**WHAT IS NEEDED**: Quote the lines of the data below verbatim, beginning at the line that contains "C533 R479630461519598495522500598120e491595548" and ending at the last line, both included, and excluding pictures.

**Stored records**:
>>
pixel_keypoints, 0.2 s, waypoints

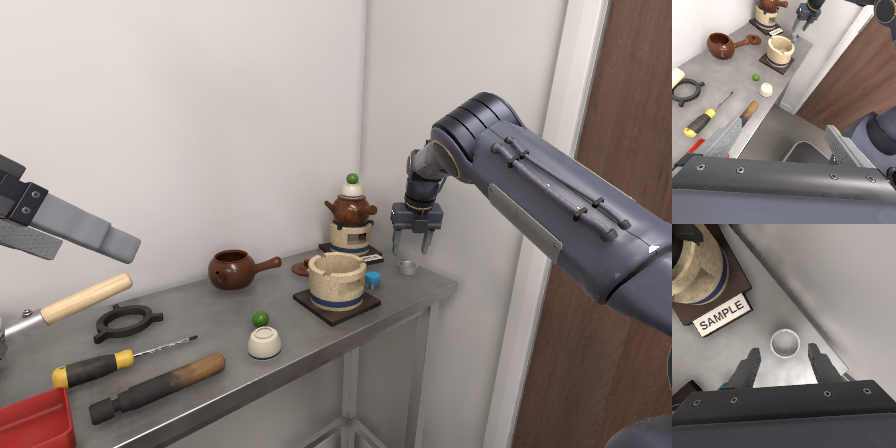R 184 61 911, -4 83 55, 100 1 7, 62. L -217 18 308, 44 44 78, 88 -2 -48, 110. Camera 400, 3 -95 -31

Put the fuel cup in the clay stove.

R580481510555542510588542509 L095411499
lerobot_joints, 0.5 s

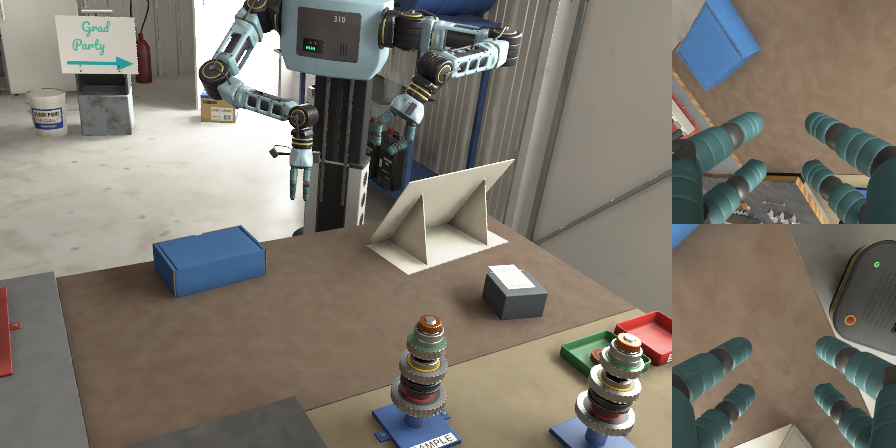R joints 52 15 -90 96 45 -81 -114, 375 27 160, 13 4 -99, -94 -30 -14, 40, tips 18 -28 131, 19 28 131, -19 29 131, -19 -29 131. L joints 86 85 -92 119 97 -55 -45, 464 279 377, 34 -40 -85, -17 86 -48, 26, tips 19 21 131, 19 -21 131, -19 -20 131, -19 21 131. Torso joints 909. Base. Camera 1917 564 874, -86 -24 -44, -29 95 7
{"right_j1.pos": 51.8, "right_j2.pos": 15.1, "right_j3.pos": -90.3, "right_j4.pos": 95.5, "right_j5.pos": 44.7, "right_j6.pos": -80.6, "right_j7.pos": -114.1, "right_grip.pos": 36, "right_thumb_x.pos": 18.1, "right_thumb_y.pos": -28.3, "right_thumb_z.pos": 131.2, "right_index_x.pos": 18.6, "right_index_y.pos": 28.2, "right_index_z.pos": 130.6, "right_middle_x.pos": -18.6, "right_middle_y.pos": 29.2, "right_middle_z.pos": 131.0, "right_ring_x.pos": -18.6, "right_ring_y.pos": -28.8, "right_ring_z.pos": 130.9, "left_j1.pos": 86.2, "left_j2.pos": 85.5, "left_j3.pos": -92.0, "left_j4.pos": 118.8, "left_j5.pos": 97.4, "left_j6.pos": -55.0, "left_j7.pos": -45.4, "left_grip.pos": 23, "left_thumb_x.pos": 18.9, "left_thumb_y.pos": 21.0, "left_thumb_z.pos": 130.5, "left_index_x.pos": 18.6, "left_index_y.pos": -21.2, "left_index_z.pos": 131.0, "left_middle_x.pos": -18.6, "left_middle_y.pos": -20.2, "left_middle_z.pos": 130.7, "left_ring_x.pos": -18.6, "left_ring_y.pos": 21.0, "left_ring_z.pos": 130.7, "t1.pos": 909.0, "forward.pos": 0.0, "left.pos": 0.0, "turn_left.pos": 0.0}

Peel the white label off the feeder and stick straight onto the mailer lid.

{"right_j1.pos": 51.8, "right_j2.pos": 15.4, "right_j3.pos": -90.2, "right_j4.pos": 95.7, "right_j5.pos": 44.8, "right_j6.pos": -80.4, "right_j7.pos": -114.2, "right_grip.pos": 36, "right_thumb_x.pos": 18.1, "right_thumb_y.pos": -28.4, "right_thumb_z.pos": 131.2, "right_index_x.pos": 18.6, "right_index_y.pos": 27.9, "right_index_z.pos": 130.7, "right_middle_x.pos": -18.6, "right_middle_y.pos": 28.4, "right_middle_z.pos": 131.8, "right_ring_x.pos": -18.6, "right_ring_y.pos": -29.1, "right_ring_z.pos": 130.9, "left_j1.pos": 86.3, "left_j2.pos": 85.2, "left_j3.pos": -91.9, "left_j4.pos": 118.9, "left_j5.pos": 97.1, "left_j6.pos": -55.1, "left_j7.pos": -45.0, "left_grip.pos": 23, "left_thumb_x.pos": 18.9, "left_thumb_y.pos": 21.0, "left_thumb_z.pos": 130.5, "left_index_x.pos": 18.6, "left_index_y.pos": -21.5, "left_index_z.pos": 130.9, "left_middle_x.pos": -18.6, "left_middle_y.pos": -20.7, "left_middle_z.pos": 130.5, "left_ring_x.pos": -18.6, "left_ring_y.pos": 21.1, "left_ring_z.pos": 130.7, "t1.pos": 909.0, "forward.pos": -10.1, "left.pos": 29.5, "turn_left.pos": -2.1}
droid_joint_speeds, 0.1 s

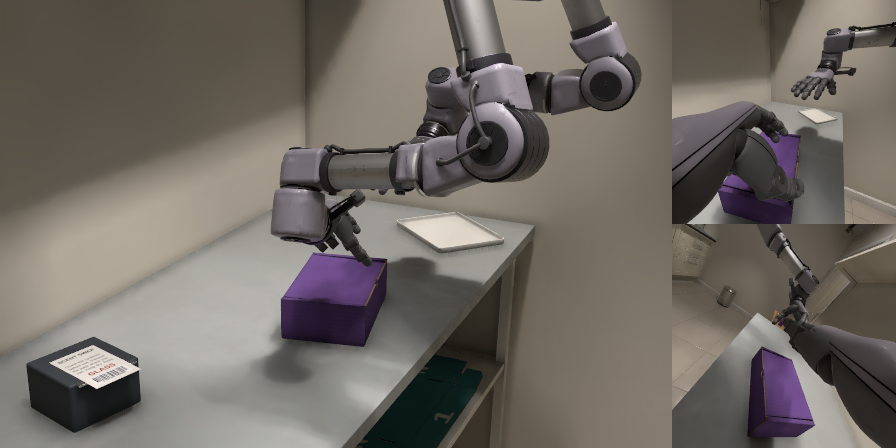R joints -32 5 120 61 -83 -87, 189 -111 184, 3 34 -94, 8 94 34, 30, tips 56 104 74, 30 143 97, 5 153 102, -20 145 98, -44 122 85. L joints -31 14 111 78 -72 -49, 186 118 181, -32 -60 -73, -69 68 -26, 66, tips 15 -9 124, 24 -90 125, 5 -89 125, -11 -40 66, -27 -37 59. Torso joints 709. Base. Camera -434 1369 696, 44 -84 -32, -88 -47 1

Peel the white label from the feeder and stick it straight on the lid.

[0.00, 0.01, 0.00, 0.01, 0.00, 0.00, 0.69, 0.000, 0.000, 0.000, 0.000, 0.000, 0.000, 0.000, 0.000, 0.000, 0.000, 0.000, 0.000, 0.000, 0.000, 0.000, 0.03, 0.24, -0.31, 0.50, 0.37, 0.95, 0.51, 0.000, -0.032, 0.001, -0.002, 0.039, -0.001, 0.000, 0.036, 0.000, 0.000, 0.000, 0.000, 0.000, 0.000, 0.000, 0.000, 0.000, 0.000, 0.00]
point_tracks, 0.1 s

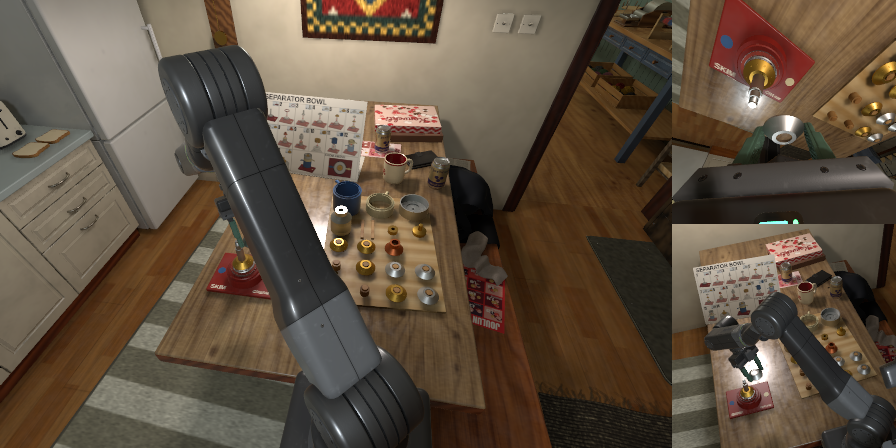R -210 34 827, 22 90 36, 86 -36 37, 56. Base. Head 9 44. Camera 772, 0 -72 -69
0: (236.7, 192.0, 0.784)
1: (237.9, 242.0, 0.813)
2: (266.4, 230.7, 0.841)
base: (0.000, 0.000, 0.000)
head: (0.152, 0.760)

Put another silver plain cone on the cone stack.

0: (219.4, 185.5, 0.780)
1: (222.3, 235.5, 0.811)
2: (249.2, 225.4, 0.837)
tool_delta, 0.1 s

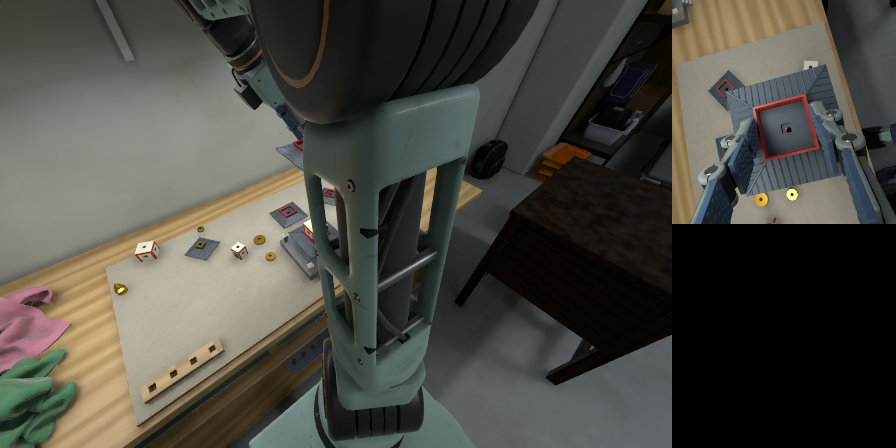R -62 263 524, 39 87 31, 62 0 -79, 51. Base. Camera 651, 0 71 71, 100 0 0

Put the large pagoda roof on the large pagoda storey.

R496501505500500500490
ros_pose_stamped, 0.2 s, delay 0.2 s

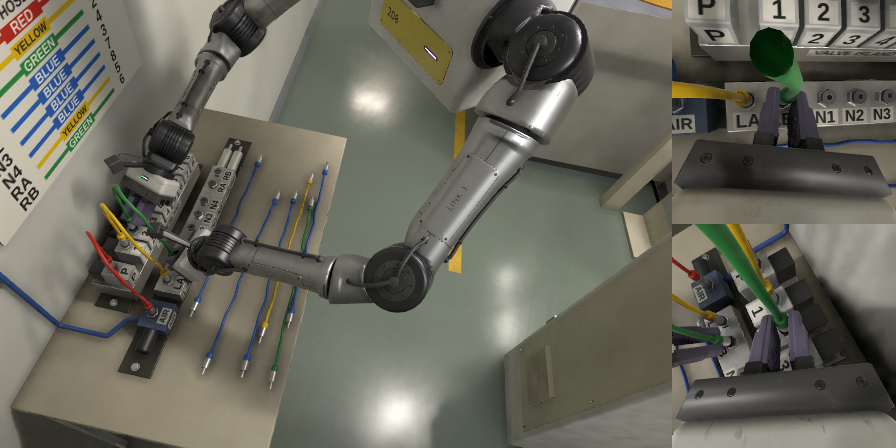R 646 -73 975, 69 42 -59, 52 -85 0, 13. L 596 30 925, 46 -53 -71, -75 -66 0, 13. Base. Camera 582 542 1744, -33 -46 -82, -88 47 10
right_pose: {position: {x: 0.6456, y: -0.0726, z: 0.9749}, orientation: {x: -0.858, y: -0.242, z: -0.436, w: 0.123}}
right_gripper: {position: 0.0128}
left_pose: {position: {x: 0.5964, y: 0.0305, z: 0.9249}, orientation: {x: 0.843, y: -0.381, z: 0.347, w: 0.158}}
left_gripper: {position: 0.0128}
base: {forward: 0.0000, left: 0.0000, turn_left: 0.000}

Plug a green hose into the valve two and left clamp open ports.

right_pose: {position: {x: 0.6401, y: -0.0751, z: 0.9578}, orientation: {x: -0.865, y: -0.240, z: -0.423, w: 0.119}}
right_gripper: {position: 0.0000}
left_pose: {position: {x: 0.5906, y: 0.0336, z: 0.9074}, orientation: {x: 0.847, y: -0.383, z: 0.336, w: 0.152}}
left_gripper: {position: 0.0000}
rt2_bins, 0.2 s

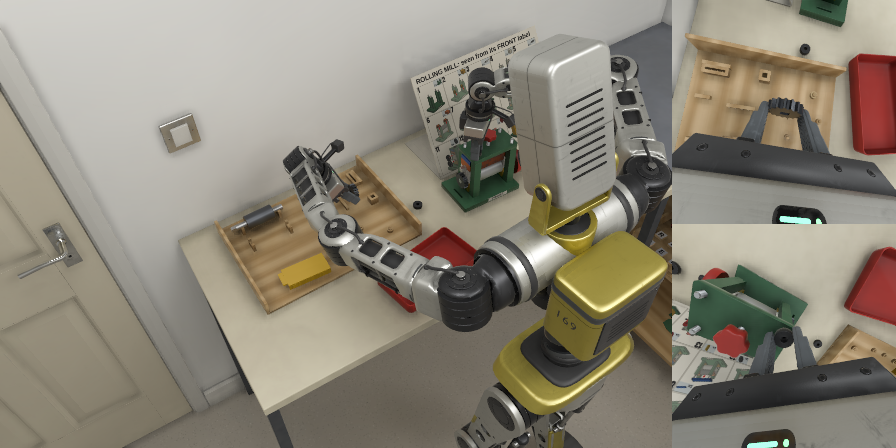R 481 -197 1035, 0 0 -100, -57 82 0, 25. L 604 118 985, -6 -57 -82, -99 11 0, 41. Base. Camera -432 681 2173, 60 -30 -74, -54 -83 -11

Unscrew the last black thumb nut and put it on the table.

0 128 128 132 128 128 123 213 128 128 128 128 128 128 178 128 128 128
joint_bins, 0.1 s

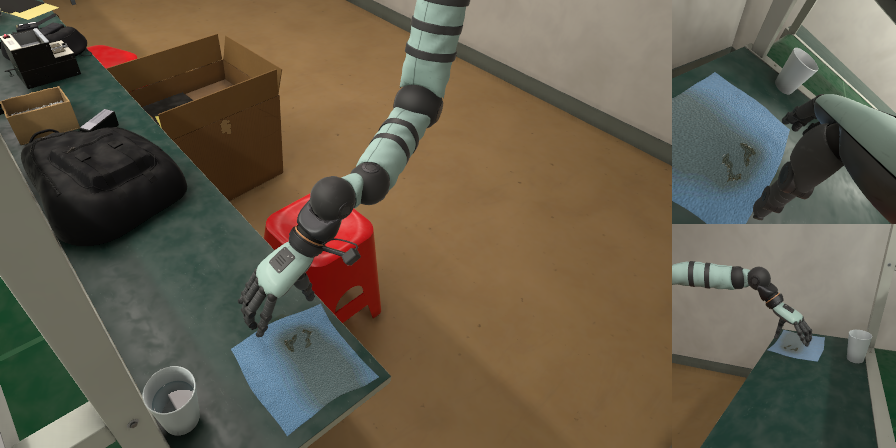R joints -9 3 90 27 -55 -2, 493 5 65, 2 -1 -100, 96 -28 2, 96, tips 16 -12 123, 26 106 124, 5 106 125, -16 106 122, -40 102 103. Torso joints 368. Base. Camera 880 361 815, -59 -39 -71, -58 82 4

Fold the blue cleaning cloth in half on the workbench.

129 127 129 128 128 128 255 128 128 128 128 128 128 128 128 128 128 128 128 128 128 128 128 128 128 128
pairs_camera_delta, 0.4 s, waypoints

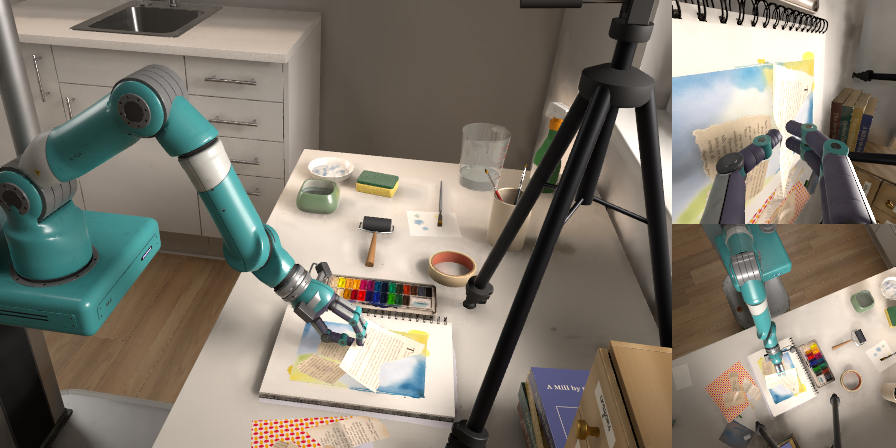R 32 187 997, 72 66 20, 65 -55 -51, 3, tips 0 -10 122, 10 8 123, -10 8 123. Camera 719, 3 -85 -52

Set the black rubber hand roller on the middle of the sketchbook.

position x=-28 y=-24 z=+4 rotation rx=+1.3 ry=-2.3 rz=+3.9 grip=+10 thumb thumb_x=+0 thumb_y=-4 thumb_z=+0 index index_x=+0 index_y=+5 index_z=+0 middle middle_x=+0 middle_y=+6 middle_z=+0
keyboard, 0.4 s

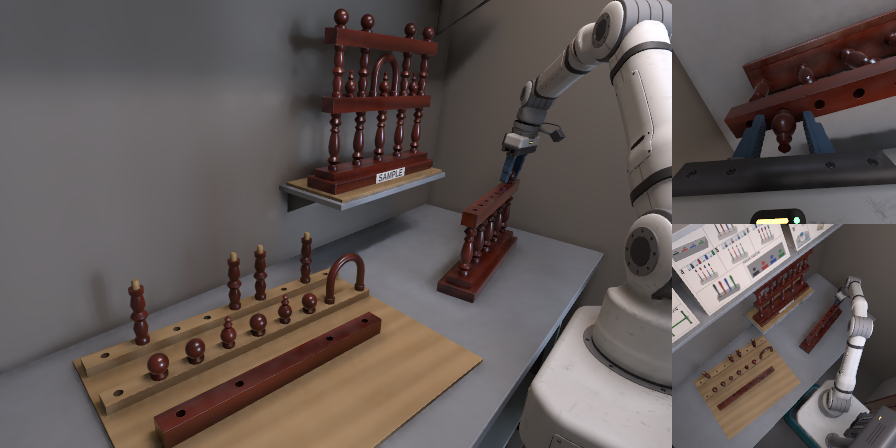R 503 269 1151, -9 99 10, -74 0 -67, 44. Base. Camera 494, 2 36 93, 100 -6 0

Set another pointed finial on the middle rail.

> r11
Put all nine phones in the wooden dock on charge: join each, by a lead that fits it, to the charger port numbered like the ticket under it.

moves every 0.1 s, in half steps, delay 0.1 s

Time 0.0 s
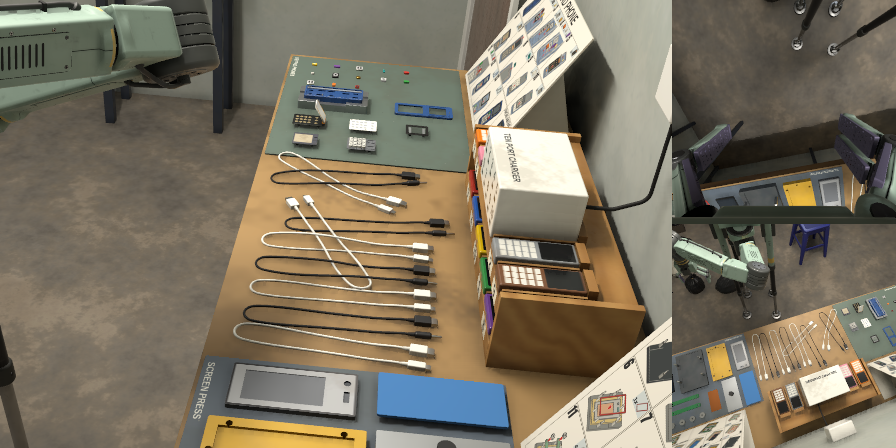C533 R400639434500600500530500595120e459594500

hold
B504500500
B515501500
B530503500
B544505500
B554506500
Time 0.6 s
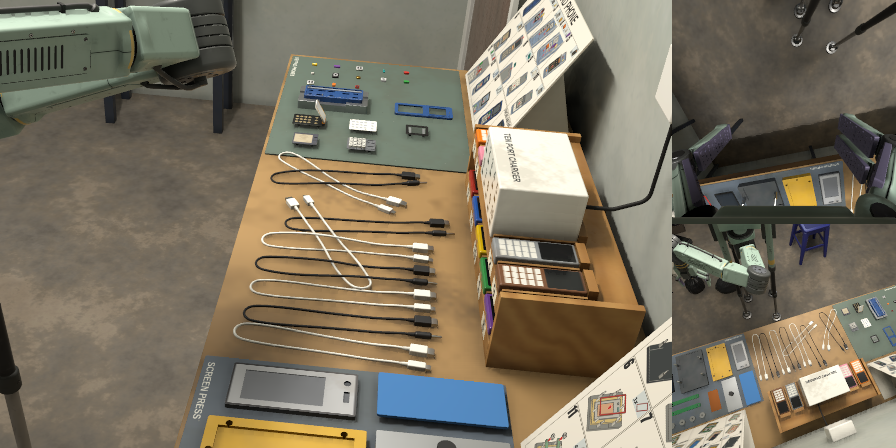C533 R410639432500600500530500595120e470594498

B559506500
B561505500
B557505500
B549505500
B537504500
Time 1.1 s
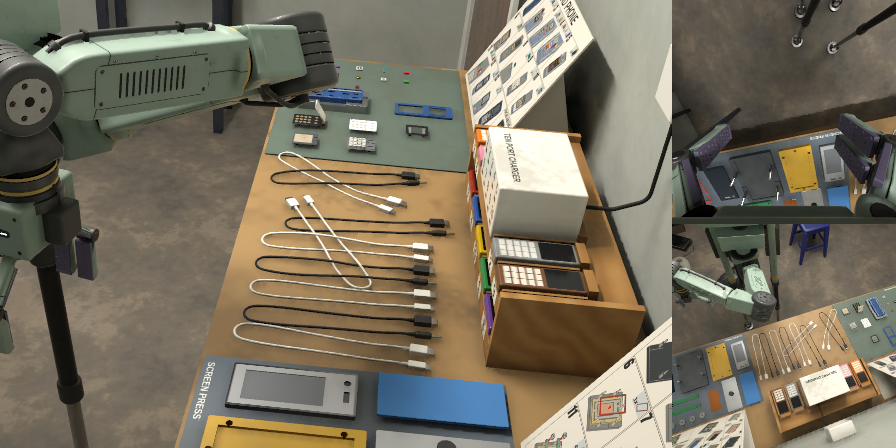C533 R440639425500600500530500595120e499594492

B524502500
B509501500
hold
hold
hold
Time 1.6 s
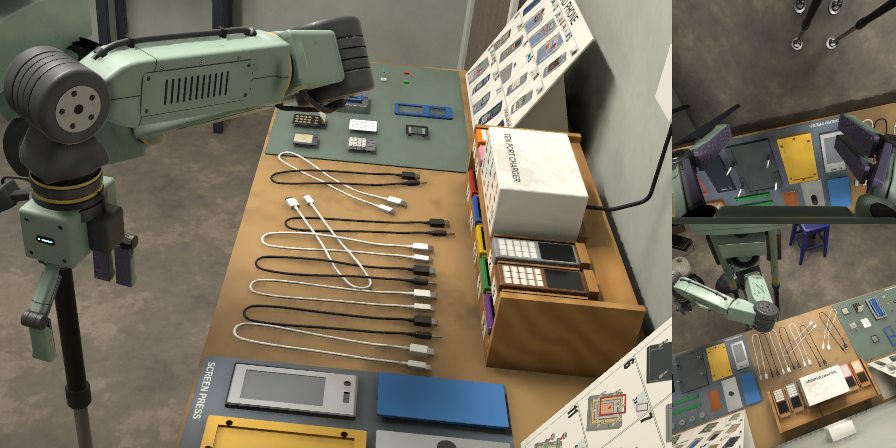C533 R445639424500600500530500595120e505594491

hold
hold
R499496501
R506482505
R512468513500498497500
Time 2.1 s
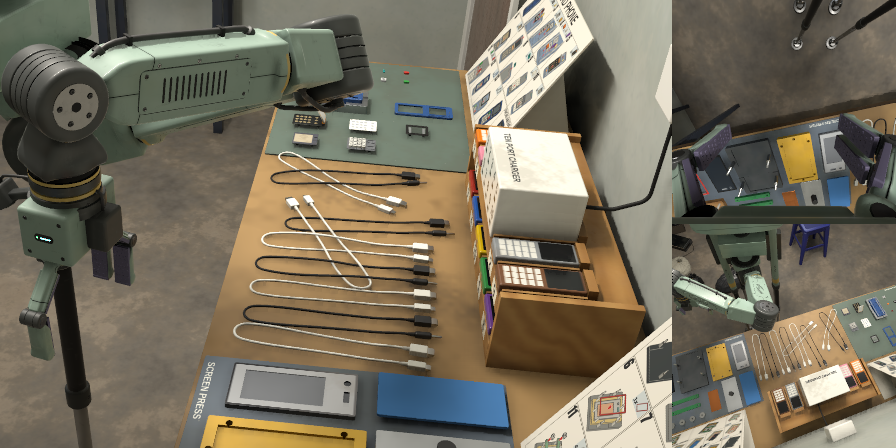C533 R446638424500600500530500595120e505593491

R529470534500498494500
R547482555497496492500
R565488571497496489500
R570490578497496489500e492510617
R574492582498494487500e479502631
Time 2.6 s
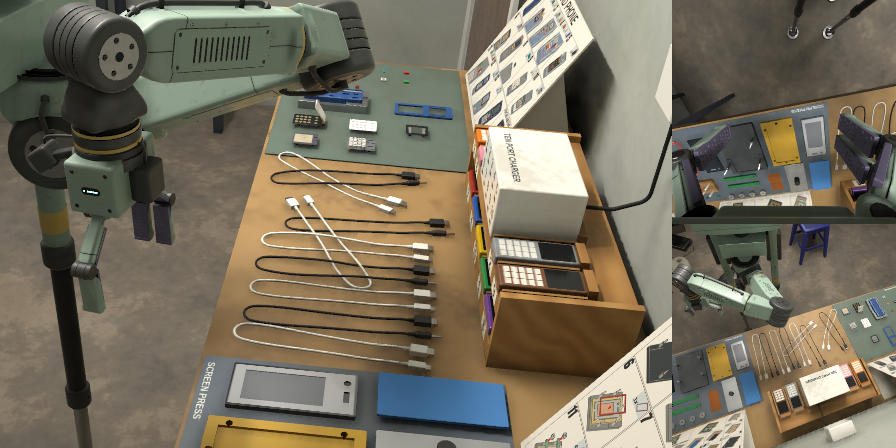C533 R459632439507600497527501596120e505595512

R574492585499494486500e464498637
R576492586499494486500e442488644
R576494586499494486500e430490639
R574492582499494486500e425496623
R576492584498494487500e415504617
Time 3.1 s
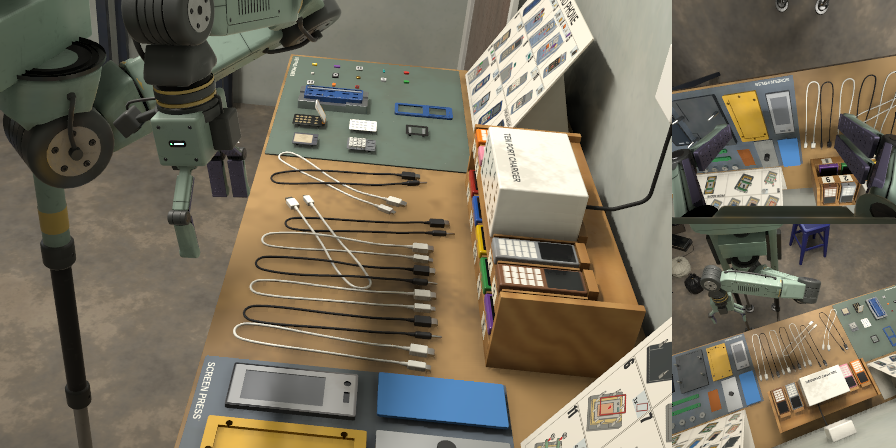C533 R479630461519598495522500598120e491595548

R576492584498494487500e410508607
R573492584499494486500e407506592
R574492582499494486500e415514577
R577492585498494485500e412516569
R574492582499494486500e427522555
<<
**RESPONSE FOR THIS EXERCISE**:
C533 R479630461519598495522500598120e491595548

R576492584498494487500e410508607
R573492584499494486500e407506592
R574492582499494486500e415514577
R577492585498494485500e412516569
R574492582499494486500e427522555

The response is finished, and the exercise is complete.